When we’ve been used, over & over again, by the people or institutions that were SUPPOSED to love and protect us, it changes us.
It changes how we think about ourselves.
It changes how we engage with the world.
It changes how we understand our worth and role in life.
This is how CPTSD develops: exposure to abuse and/or neglect that was prolonged, inescapable, and entwined with our relationships.
Being used instead of loved is exactly this kind of trauma.
We’re uniquely vulnerable to complex trauma as children, but in truth humans can develop CPTSD throughout the lifespan when we’re used instead of loved.

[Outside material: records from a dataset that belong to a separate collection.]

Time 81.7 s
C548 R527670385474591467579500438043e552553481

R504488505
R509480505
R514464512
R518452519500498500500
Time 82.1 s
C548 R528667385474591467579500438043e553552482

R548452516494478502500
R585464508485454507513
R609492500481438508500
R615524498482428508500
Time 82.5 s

It happens in families, it happens in churches, it happens in communities, it happens in political movements, it happens in cults.
It happens whenever and whenever a person or institution that claims to have the best interest of someone in mind actually just uses them— for their body, for their money, for their vote, or whatever.

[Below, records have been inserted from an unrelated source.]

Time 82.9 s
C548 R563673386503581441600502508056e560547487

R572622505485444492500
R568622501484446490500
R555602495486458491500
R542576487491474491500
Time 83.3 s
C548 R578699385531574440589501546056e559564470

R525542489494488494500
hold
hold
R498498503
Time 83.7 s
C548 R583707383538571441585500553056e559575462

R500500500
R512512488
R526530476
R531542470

Many of us don’t like to admit we were or are vulnerable to complex trauma.
We’ll do backflips to explain how what we experienced, ether in the distant or recent past, wasn’t “really” traumatic— how, yeah, maybe we were used, but it really wasn’t a “big deal.”
Psychologically, it’s always a big deal when humans are used instead of loved, particularly by people or institutions that claim to love them.

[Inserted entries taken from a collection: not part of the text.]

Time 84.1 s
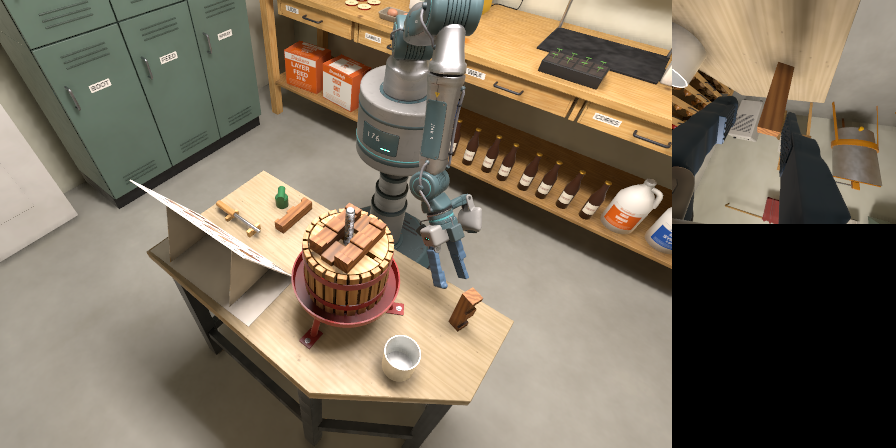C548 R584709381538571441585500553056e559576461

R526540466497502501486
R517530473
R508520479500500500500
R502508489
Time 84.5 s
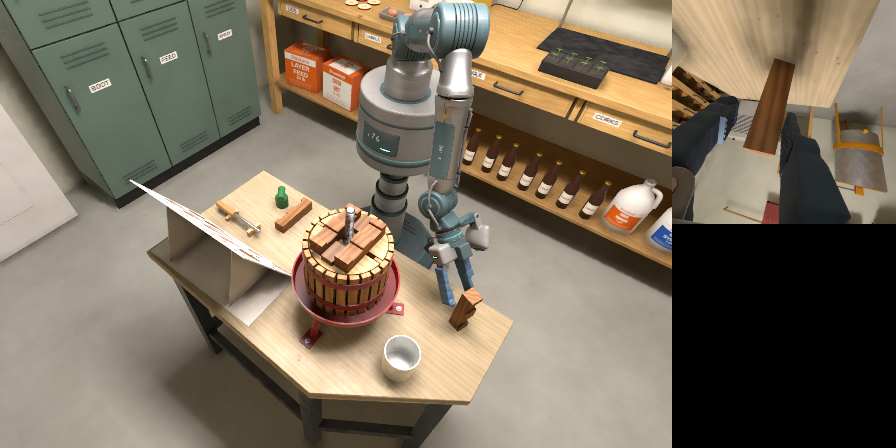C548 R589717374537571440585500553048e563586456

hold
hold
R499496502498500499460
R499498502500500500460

We often try to deny this— because we don’t like to feel we “need” anything that the people or institutions that abused us “should” have offered us.
We want to seem “tough.”
But neither you or I are “tough” enough to not need love— or be be unaffected when love is replaced by exploitation.
It’s a specific kind of betrayal.
And the reality is, most CPTSD involves betrayal.
Parents betraying their roles.
Clergy betraying their vows.
Churches betraying their missions.
Political parties betraying their supposed purpose.
There can be many paths to developing CPTSD, but those paths often converge at the point of human beings being used instead of loved.
CPTSD recovery involves us beginning to see ourselves as human again— that is to say, worthy of love, worthy of belief, worthy of care, and worthy of protection.
Affirming our humanity— our essential deservingness and our essential agency, in particular— is core to realistic, sustainable CPTSD recovery.
You shouldn’t have been used.
You should have been loved.
We still need and deserve that.
No toxic positivity bullsh*t— you and I still need and deserve to be loved instead of used.